6. Use Time Management Tools & Techniques Effectively

  • Use an Organizer
  • Start Your Day with the Most Important Work
  • Do Tasks in Groups
  • Delegate to Accomplish More in Little Time
  • Plan Your (Sales) Calls Effectively
  • Avoid Distractions at Productive Times
  • Utilize Travel Time Effectively
  • Remember to Take Breaks
  • Perform a Weekly Review to help make sure you focus your time on important tasks.

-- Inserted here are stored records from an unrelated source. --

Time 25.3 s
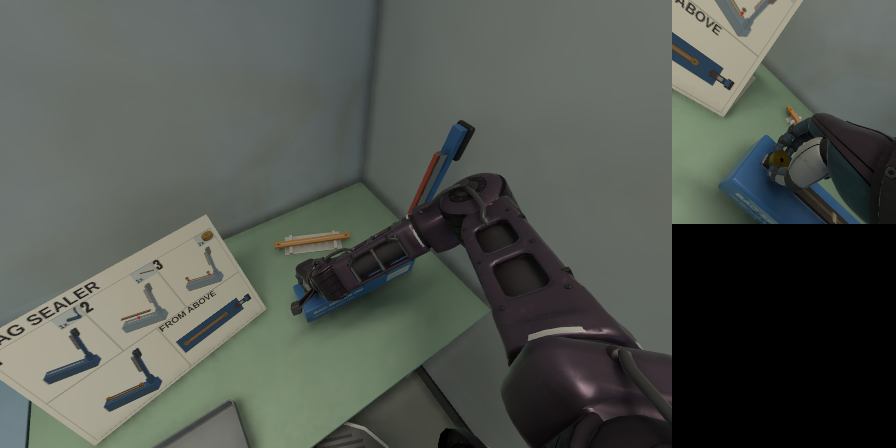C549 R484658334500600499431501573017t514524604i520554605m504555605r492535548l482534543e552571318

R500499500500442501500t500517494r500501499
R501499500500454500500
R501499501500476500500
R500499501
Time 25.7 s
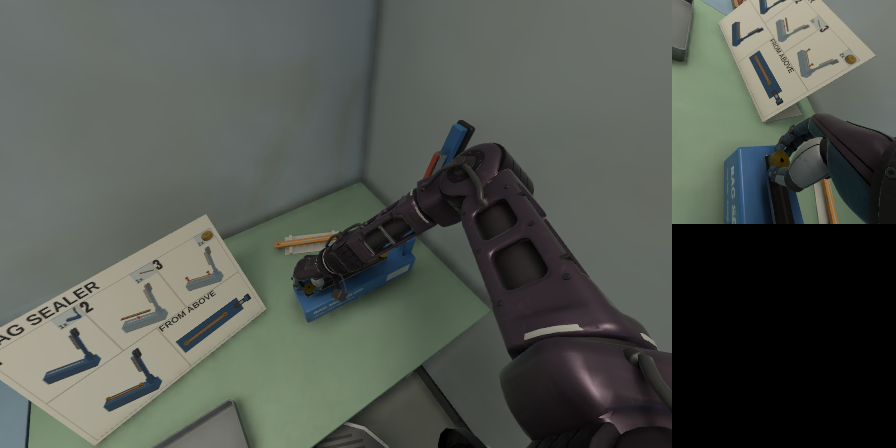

7. Identify & Eliminate Time Wasters

  • Say No to Non-Essential
  • Stop Procrastinating
  • Give Yourself Uninterrupted Time
  • Prevent Perfectionism
  • Avoid Excessive Contact with Negative People
  • Improve Your Concentration
  • Do it quickly!
  • Simplify and automate. Build and implement simple, standard procedures.
  • Schedule your most meaningful work for times when you feel most productive.
  • Do low-value activities when your energy is low.
  • Watch the clock. It’s your time, not theirs, so stay conscious of time passing.
  • Allocate time. State how long you can spend and stick to it!
  • Be Efficient and Effective. Efficiency is getting a lot done in a short time. Effectiveness happens when you focus on activities that are important to you.

8. Look Well After Your Health, Fitness & Life-Balance

  • Resolve to be healthy, trim & fit!
  • Develop Healthful Eating Habits
  • Get Enough Sleep Every Night
  • Build A Fitness Program into Your Day
  • Manage Your Work / Life Balance

9. Reward Your Achievements

Choose the reward before you start both for small and large achievements and use it to move you forward particularly when overcoming an obstacle.

Rewarding yourself will encourage you to keep persevering and focusing on winning. This will help maximize the use of your time and productivity.

For example, you can choose to do something that you really would want to do it yourself such as organizing your room, taking a good rest or learn a new skill.